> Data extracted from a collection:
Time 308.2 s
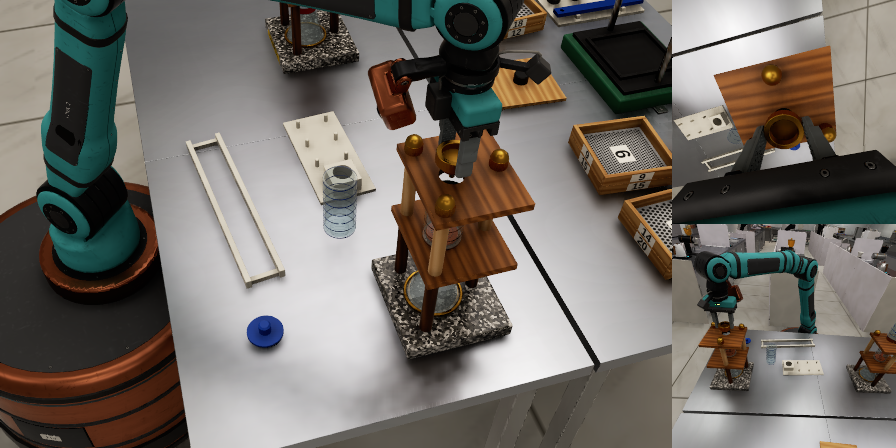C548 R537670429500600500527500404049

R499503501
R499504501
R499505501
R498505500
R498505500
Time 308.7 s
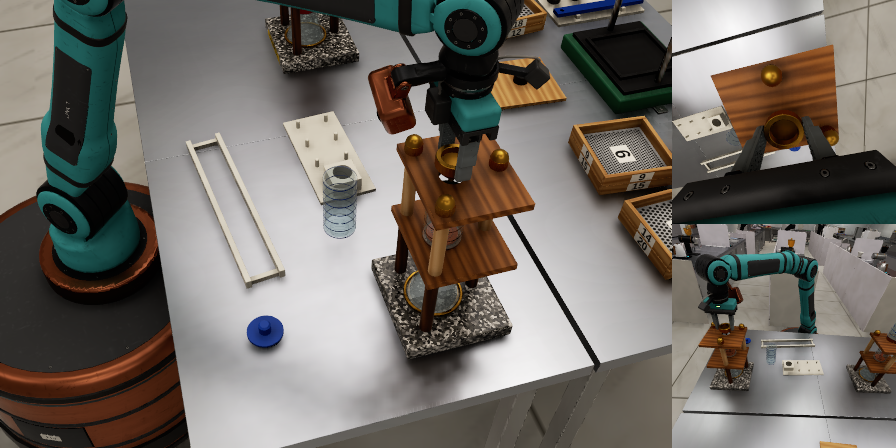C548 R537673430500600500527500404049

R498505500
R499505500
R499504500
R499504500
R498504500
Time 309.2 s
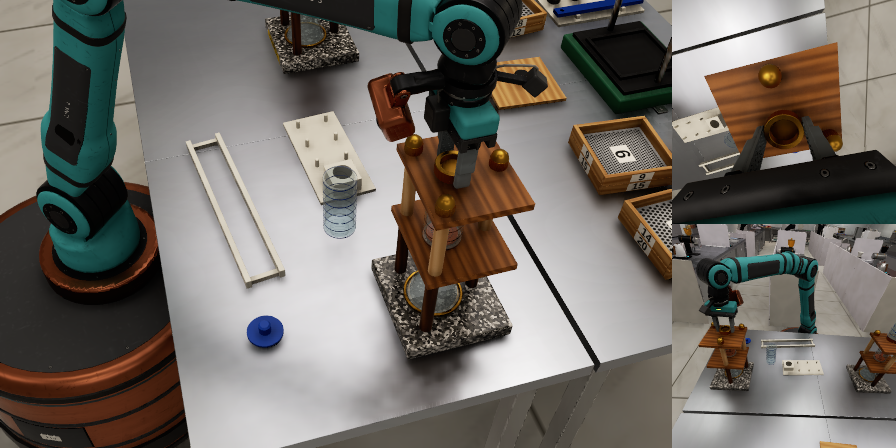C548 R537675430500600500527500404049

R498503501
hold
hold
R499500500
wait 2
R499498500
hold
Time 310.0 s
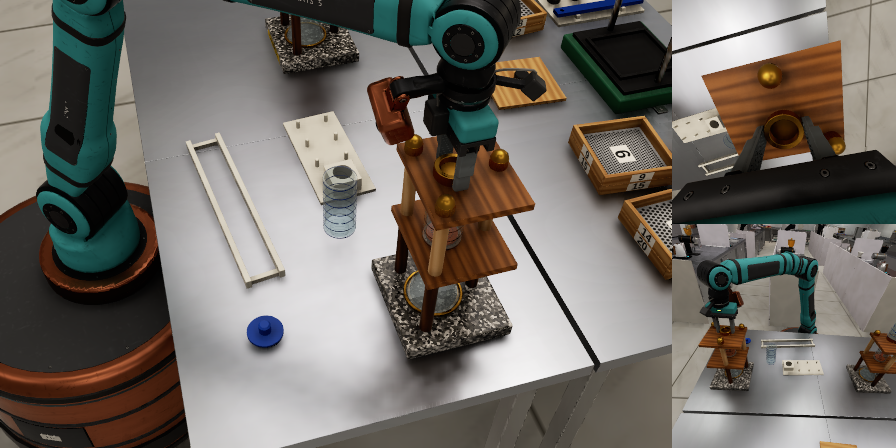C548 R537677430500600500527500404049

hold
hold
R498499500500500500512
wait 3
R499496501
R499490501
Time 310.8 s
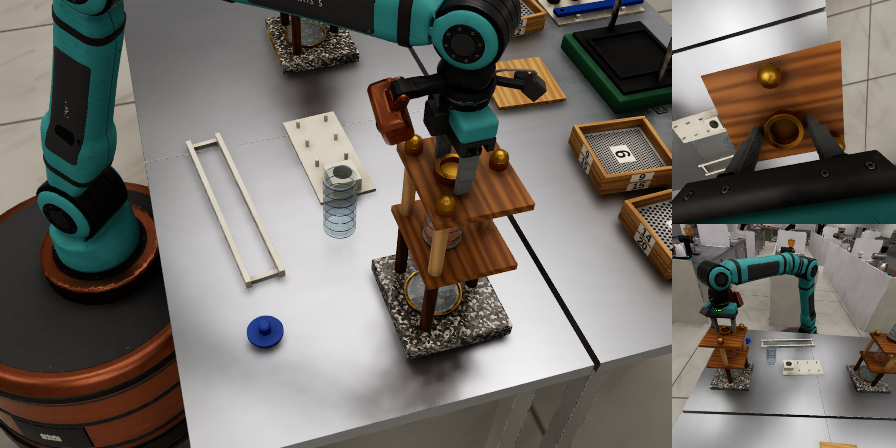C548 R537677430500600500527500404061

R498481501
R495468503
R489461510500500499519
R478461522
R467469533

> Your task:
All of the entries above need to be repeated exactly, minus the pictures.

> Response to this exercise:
Time 308.2 s
C548 R537670429500600500527500404049

R499503501
R499504501
R499505501
R498505500
R498505500
Time 308.7 s
C548 R537673430500600500527500404049

R498505500
R499505500
R499504500
R499504500
R498504500
Time 309.2 s
C548 R537675430500600500527500404049

R498503501
hold
hold
R499500500
wait 2
R499498500
hold
Time 310.0 s
C548 R537677430500600500527500404049

hold
hold
R498499500500500500512
wait 3
R499496501
R499490501
Time 310.8 s
C548 R537677430500600500527500404061

R498481501
R495468503
R489461510500500499519
R478461522
R467469533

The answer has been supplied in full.